The electric utility industry as it has operated over the past 70 years is changing. Historically, most of the industry has been vertically integrated, meaning that one company provided electric services from generation to transmission to distribution to customer service. It has been widely argued that the generation portion is not a natural monopoly and should be separated from the other functions of electric service. Generation would then become a competitive market from which distribution companies, or even retail customers, would purchase their requirements. Transmission would be controlled by a separately-regulated Independent System Operator (ISO). This would help to maintain reliability of the system and avoid the problems of market power in which a company could use its transmission lines to limit competition for generation and increase its prices. The purpose of this paper is to examine the calculations used to evaluate transformer costs and how they may be affected by the restructuring of the industry.

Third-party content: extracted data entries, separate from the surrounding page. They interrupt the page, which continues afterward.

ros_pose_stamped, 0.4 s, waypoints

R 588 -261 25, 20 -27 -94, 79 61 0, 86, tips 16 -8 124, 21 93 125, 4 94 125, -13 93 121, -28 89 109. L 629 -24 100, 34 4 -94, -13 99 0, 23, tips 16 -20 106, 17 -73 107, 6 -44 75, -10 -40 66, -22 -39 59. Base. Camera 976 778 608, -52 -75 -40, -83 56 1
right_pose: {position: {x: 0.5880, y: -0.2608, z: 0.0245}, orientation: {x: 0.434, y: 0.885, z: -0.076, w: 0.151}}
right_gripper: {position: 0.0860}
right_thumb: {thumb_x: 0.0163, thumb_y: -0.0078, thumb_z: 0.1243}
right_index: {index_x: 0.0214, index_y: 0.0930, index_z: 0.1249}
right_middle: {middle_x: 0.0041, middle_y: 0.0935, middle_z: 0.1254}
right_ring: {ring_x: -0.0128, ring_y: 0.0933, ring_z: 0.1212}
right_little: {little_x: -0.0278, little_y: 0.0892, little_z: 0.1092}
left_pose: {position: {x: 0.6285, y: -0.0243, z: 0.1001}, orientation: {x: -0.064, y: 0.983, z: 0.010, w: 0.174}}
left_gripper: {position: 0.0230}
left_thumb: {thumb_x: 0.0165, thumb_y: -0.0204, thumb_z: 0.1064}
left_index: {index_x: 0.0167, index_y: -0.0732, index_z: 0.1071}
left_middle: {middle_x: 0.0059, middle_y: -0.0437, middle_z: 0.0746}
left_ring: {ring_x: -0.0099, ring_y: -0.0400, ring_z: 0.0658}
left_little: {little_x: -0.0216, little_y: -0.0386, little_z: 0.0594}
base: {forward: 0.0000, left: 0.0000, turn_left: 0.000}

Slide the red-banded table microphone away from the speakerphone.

RESTRUCTURING—THE MARKET AS A WHOLE
Although generation will become deregulated, distribution of electricity will continue to be a regulated business. It is a natural monopoly in that it is most cost-effective to have a single set of distribution lines for a given region, rather than multiple companies each having electric wires to ultimate consumers. Because of the deintegration of the industry, the distribution business will look more like current distribution-only utilities. Currently, roughly 14% of the country is served by distribution utilities that have no generation of their own4. These companies sign long-term supply contracts with either nearby investor-owned generating utilities or public power suppliers such as TVA. Their costs are based on the terms of these contracts rather than the cost of specific generating plants. Most of these distribution companies are either publicly owned cooperatives or municipal utilities.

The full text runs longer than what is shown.